For many years it was an unsolved Australian mystery regarding who was writing the word all over the place. It was not until 1956 that Stace was discovered by his pastor while he was scribbling the word on the sidewalk. “Are you Mr. Eternity?” the pastor asked. “Guilty your honor,” Stace replied. The identity of “Mr. Eternity” was made public on June 21, 1956, when the Sunday Telegraph published an interview with Stace.

He died 11 years later at the age of 83. A few years after his death, Australian poet Douglas Stewart remembered Stace in the following verse:

“That shy mysterious poet Arthur Stace
Whose work was just one single mighty word
Walked in the utmost depths of time and space
And there his word was spoken and he heard
ETERNITY, ETERNITY, it banged him like a bell
Dulcet from heaven sounding, sombre from hell.”

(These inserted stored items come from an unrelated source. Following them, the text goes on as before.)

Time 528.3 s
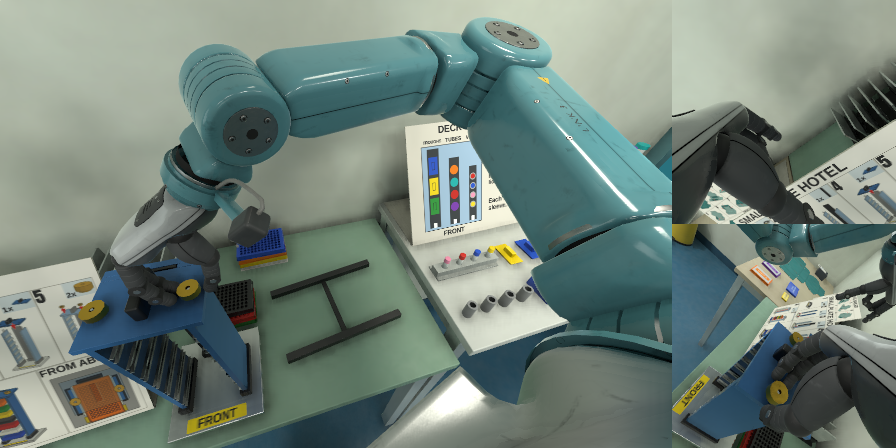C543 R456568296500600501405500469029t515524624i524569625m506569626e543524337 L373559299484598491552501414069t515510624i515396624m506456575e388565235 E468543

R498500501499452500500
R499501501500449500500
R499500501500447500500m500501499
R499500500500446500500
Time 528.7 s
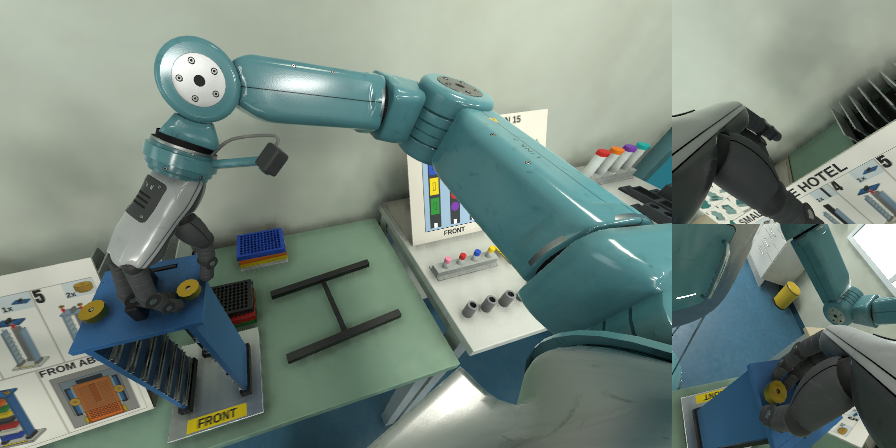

That is a fitting tribute to a man who captured the imagination of a nation with a singular, weighty message. As The Age editorialized: “Without asking for reward or recognition, he achieved what many artists long to do: the expression of his singular obsession is to be taken out of the shadows and placed before the public in blazing lights.”

The writer of Ecclesiastes said it well, “He (God) has made everything beautiful in its time. He has also set eternity in the hearts of men; yet they cannot fathom what God has done from beginning to end” (3:11). The Arthur Staces of this world have been sent to remind us of the unfathomable joy that we may discover in the presence of a merciful God – and how we might begin that journey from this side of eternity.

Madeline L’Engle once wrote that “poets are born knowing the language of angels.” In this case, perhaps, Arthur Stace learned the dialect of the divine when he reached in his pocket and took hold of his first piece of chalk.

Steve Beard is the editor of Good News.